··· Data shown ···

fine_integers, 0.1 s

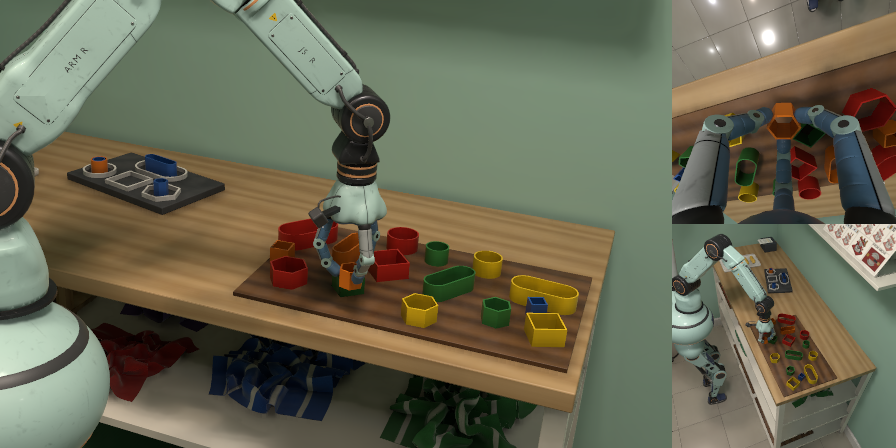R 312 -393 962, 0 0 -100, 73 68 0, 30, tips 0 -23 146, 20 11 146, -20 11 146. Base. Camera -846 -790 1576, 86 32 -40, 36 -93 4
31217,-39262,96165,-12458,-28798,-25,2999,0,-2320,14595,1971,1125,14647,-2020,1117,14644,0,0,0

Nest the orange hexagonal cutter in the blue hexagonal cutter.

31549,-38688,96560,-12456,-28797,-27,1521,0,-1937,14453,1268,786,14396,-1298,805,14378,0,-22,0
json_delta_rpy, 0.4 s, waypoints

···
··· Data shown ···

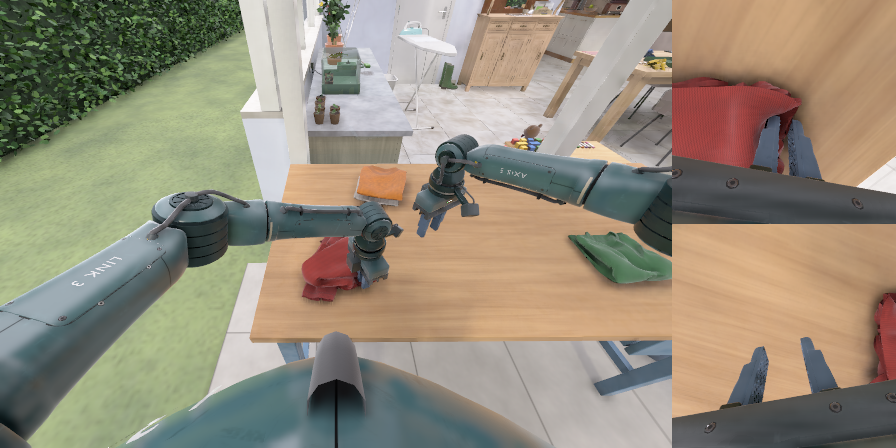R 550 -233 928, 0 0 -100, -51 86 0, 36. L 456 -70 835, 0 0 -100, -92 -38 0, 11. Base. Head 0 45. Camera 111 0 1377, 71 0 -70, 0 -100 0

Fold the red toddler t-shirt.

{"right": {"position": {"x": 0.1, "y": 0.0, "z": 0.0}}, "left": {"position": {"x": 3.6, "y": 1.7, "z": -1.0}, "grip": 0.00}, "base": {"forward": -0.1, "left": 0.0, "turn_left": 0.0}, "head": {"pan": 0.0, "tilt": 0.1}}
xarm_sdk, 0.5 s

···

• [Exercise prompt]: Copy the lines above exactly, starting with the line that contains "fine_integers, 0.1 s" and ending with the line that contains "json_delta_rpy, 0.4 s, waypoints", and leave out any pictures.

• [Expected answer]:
fine_integers, 0.1 s

R 312 -393 962, 0 0 -100, 73 68 0, 30, tips 0 -23 146, 20 11 146, -20 11 146. Base. Camera -846 -790 1576, 86 32 -40, 36 -93 4
31217,-39262,96165,-12458,-28798,-25,2999,0,-2320,14595,1971,1125,14647,-2020,1117,14644,0,0,0

Nest the orange hexagonal cutter in the blue hexagonal cutter.

31549,-38688,96560,-12456,-28797,-27,1521,0,-1937,14453,1268,786,14396,-1298,805,14378,0,-22,0
json_delta_rpy, 0.4 s, waypoints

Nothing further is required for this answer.